All of these representatives took an oath of office upon entering the Knesset. That oath states:

“I pledge myself to bear allegiance to the State of Israel and faithfully to discharge my mandate in the Knesset”.

Indeed, like most citizens of democracies the world over, Israelis expect their lawmakers – regardless of ethnicity – first and foremost to uphold the country’s constitution and its laws. If they do not, then democracy is a sham. In the cases of the three Knesset members named by White, there have been alleged breaches of laws made in the parliament in which they sit.

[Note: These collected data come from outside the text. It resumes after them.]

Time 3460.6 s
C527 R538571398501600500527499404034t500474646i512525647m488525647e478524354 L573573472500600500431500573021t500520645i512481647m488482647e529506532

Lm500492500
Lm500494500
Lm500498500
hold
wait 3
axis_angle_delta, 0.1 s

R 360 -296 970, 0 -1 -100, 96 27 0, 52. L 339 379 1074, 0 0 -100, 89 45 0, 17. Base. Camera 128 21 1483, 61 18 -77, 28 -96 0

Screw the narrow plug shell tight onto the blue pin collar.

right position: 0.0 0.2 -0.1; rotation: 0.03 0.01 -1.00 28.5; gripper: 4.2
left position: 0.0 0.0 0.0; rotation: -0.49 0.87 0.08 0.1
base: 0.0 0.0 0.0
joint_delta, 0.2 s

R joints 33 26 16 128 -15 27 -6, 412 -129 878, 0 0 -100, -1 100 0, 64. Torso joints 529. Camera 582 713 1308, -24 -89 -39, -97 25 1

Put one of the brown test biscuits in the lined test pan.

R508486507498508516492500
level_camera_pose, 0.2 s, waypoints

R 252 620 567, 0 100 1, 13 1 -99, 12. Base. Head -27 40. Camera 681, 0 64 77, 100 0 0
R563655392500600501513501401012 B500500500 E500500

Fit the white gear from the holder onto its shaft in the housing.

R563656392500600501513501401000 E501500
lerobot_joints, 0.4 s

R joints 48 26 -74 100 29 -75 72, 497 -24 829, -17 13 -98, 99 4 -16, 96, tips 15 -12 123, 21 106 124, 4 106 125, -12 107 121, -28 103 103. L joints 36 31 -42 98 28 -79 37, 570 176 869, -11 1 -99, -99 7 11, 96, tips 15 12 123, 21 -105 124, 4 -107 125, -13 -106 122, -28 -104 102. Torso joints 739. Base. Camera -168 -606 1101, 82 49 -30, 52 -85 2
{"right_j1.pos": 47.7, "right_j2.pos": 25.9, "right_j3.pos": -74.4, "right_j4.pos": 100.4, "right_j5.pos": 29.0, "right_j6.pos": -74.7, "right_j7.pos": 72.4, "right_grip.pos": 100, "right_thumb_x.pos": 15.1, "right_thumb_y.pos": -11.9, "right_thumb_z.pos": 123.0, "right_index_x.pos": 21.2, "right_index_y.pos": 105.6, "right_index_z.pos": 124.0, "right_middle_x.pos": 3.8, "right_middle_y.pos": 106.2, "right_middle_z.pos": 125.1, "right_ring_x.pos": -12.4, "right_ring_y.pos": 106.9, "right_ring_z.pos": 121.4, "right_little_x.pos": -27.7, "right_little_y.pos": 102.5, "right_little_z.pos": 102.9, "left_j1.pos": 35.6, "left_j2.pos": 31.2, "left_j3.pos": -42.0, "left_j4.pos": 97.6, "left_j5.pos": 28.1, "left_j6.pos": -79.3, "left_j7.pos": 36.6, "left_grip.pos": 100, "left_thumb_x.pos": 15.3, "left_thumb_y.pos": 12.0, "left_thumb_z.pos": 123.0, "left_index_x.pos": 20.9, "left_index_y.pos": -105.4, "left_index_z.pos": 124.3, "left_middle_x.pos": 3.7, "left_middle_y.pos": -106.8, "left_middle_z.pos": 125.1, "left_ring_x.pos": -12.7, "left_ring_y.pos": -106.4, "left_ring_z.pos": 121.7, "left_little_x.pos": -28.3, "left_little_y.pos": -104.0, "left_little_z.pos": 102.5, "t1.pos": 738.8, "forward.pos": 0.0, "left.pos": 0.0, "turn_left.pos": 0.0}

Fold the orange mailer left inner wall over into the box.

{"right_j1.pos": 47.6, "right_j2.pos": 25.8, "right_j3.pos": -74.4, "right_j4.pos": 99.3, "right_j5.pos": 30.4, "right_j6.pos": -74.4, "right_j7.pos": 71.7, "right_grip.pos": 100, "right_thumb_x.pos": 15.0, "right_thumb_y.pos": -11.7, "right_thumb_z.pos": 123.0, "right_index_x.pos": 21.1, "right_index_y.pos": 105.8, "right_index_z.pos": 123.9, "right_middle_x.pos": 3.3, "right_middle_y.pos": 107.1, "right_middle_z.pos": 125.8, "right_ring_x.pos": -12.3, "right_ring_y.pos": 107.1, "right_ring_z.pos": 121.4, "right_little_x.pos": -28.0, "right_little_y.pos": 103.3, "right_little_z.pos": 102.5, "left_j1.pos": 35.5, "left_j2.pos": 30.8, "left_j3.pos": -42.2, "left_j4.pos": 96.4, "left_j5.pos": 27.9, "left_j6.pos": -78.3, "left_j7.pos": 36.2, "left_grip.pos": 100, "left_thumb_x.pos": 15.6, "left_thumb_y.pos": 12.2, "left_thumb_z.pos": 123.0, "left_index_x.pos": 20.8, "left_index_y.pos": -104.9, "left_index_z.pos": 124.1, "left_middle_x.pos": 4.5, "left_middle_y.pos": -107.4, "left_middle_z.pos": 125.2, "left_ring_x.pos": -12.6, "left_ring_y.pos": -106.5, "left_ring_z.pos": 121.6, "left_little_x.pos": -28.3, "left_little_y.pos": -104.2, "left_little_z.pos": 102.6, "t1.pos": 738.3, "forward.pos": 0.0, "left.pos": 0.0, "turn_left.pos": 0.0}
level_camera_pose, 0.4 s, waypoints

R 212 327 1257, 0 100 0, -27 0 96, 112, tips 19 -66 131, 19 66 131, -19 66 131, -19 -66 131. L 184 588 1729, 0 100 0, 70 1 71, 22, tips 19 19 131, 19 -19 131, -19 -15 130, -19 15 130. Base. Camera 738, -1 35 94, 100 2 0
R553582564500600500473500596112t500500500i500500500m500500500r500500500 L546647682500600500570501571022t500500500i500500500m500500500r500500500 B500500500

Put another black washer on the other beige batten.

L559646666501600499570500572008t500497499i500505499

Mohammed Barakeh of the communist party Hadash faces charges of assault. The fact that the incidents took place at demonstrations would presumably not excuse the alleged slapping of a policeman or choking of a soldier in any democratic country in which assault is a criminal act. Mr. Barakeh, incidentally, is a graduate of Tel Aviv University; hardly a mark of the downtrodden and persecuted.  

Said Naffaa of Balad was indicted on suspicion of breaking the law which prohibits visiting an enemy state without the advance permission of the Ministry of the Interior. That law too of course applies to all Israeli citizens, regardless of religion or ethnicity. In addition he is suspected of having met with members of two terrorist organisations.

Haneen Zoabi – also a member of the anti-Zionist party Balad and a graduate of both Haifa University and the Hebrew University in Jerusalem – is most infamous for her co-operation with the IHH (banned in Israel due to its connections to the Union of Good and Hamas) during the 2010  incident and her involvement in assaults on Israel’s legitimacy such as the Russell Tribunal on Palestine.  

White’s concluding paragraph states that:

“Thus, as Palestinian citizens work for an end to decades of ethno-religious discrimination, a clear message is being sent through the targeting of their political leadership. The threat that is deemed intolerable by the state is devastatingly simple: the demand for equality.”

There are indeed citizens of all ethnicities and religions in Israel working hard to close the gaps and improve the situation of its minorities. Some of them can be found in the Knesset.  They are the majority of diligent Arab MKs – ignored by Ben White – who loyally serve their communities within the framework of the law and, whilst upholding their voluntarily given oath of allegiance to the state, work for equal rights and opportunities for all.  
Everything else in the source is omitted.